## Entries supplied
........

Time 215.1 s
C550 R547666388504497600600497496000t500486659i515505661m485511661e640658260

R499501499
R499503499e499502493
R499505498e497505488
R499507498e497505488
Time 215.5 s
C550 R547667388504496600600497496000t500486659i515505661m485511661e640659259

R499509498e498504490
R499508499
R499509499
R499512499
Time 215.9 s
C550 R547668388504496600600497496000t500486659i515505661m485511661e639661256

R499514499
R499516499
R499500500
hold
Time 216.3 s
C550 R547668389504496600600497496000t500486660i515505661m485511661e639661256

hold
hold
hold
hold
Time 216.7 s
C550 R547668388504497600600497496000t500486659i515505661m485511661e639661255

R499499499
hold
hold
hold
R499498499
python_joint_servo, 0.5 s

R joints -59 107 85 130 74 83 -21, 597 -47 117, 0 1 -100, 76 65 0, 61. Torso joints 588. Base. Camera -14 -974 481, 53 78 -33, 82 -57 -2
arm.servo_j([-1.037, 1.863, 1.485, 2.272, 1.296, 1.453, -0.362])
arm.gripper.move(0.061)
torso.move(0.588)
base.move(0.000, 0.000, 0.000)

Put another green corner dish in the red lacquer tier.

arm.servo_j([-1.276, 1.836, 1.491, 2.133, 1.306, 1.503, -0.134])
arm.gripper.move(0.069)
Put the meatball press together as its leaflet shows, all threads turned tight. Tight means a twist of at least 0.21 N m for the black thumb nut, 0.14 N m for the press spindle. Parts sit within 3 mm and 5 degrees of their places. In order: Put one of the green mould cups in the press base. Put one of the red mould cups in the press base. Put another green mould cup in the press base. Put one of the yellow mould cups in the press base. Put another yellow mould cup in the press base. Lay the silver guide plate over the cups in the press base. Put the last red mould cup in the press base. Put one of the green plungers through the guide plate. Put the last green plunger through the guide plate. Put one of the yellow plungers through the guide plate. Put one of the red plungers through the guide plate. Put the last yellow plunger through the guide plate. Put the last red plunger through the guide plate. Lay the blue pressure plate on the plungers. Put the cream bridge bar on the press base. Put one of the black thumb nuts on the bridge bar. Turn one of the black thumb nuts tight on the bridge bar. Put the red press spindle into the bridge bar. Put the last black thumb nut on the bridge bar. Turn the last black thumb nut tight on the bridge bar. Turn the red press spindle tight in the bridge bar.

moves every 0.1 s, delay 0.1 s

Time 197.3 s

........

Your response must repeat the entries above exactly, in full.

Time 215.1 s
C550 R547666388504497600600497496000t500486659i515505661m485511661e640658260

R499501499
R499503499e499502493
R499505498e497505488
R499507498e497505488
Time 215.5 s
C550 R547667388504496600600497496000t500486659i515505661m485511661e640659259

R499509498e498504490
R499508499
R499509499
R499512499
Time 215.9 s
C550 R547668388504496600600497496000t500486659i515505661m485511661e639661256

R499514499
R499516499
R499500500
hold
Time 216.3 s
C550 R547668389504496600600497496000t500486660i515505661m485511661e639661256

hold
hold
hold
hold
Time 216.7 s
C550 R547668388504497600600497496000t500486659i515505661m485511661e639661255

R499499499
hold
hold
hold
R499498499
python_joint_servo, 0.5 s

R joints -59 107 85 130 74 83 -21, 597 -47 117, 0 1 -100, 76 65 0, 61. Torso joints 588. Base. Camera -14 -974 481, 53 78 -33, 82 -57 -2
arm.servo_j([-1.037, 1.863, 1.485, 2.272, 1.296, 1.453, -0.362])
arm.gripper.move(0.061)
torso.move(0.588)
base.move(0.000, 0.000, 0.000)

Put another green corner dish in the red lacquer tier.

arm.servo_j([-1.276, 1.836, 1.491, 2.133, 1.306, 1.503, -0.134])
arm.gripper.move(0.069)
Put the meatball press together as its leaflet shows, all threads turned tight. Tight means a twist of at least 0.21 N m for the black thumb nut, 0.14 N m for the press spindle. Parts sit within 3 mm and 5 degrees of their places. In order: Put one of the green mould cups in the press base. Put one of the red mould cups in the press base. Put another green mould cup in the press base. Put one of the yellow mould cups in the press base. Put another yellow mould cup in the press base. Lay the silver guide plate over the cups in the press base. Put the last red mould cup in the press base. Put one of the green plungers through the guide plate. Put the last green plunger through the guide plate. Put one of the yellow plungers through the guide plate. Put one of the red plungers through the guide plate. Put the last yellow plunger through the guide plate. Put the last red plunger through the guide plate. Lay the blue pressure plate on the plungers. Put the cream bridge bar on the press base. Put one of the black thumb nuts on the bridge bar. Turn one of the black thumb nuts tight on the bridge bar. Put the red press spindle into the bridge bar. Put the last black thumb nut on the bridge bar. Turn the last black thumb nut tight on the bridge bar. Turn the red press spindle tight in the bridge bar.

moves every 0.1 s, delay 0.1 s

Time 197.3 s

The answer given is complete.